Inter-enzyme substrate diffusion for an enzyme cascade organized on spatially addressable DNA nanostructures

Abstract

Spatially addressable DNA nanostructures facilitate the self-assembly of heterogeneous elements with precisely controlled patterns. Here we organized discrete GOx/HRP enzyme pairs on specific DNA origami tiles with controlled inter-enzyme spacing and position. The distance between enzymes was systematically varied from 10 nm to 65 nm and the corresponding activities were evaluated. The study revealed two different distance dependent kinetic processes associated with the assembled enzyme pairs. Strongly enhanced activity was observed for those assemblies in which the enzymes were closely spaced, while the activity dropped dramatically for enzymes as little as 20 nm apart. Increasing the spacing further resulted in a much weaker distance dependence. Combined with diffusion modeling, the results suggest that Brownian diffusion of intermediates in solution governed the variations in activity for more distant enzyme pairs, while dimensionally-limited diffusion of intermediates across connected protein surfaces contributed to the enhancement in activity for closely spaced GOx/HRP assemblies. To further test the role of limited dimensional diffusion along protein surfaces, a noncatalytic protein bridge was inserted between GOx and HRP to connect their hydration shells. This resulted in substantially enhanced activity of the enzyme pair.

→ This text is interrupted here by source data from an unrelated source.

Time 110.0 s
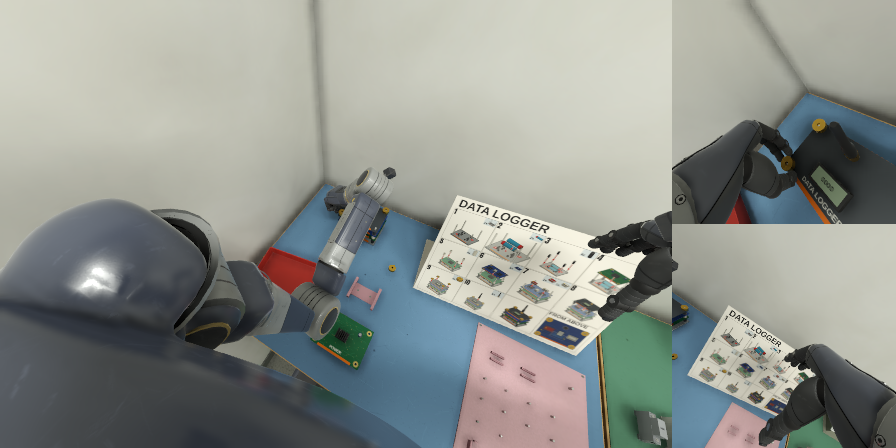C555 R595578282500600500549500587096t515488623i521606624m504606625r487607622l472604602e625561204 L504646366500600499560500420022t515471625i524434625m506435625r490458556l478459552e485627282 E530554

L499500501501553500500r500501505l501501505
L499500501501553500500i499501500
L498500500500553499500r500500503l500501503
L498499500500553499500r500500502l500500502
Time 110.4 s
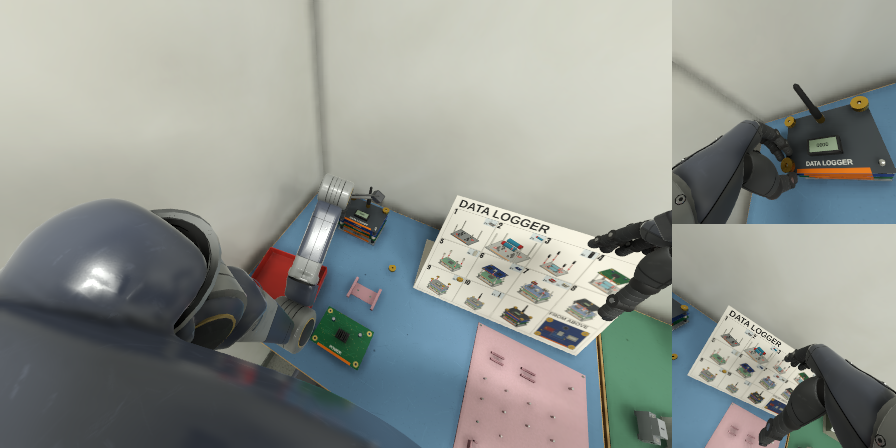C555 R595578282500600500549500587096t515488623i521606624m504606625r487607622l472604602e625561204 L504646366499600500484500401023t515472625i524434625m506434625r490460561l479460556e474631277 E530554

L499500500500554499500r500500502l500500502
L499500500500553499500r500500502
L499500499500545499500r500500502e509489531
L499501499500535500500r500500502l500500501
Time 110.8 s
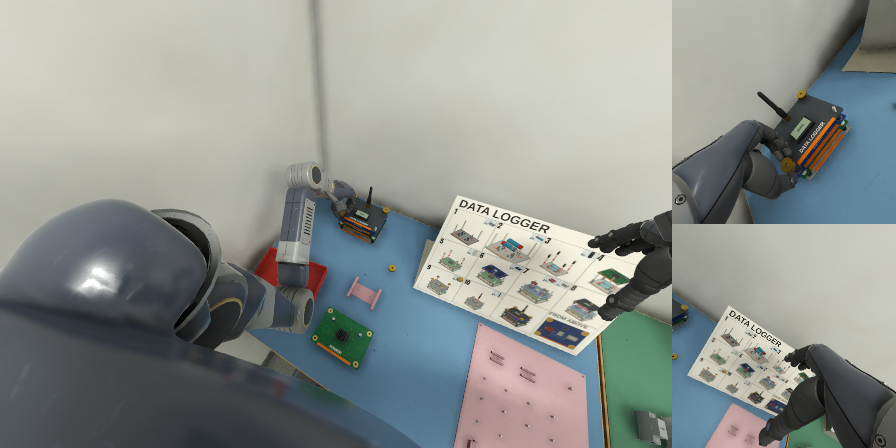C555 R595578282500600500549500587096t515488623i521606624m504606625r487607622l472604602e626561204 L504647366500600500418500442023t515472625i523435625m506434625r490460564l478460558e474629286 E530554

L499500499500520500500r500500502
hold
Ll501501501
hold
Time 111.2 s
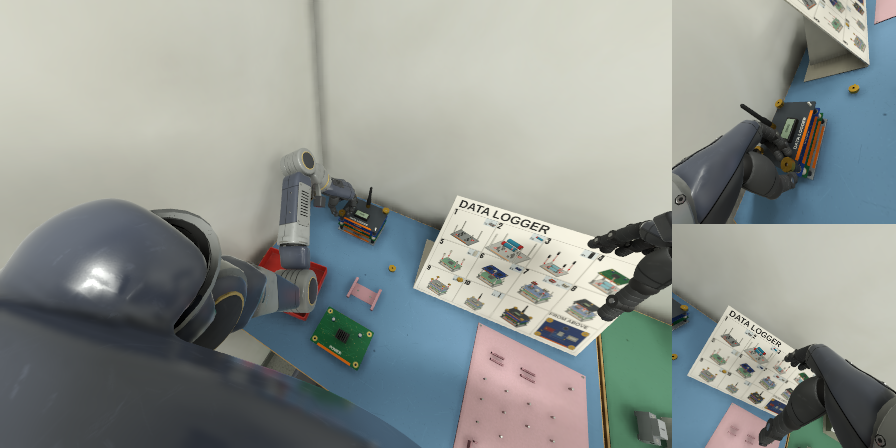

Cellular activities are directed by complex, multi-enzyme synthetic pathways that exhibit extraordinary yield and specificity. Many of these enzyme systems are spatially organized to facilitate efficient diffusion of intermediates from one protein to another by substrate channeling^{1, 2} and enzyme encapsulation.³ Understanding the effect of spatial organization on enzymatic activity in multi-enzyme systems is not only fundamentally interesting, but also important for translating biochemical pathways to noncellular environments. Despite the importance, there are very few methods available to systematically evaluate how spatial factors (e.g. position, orientation, enzyme ratio) influence enzymatic activity in multi-enzyme systems.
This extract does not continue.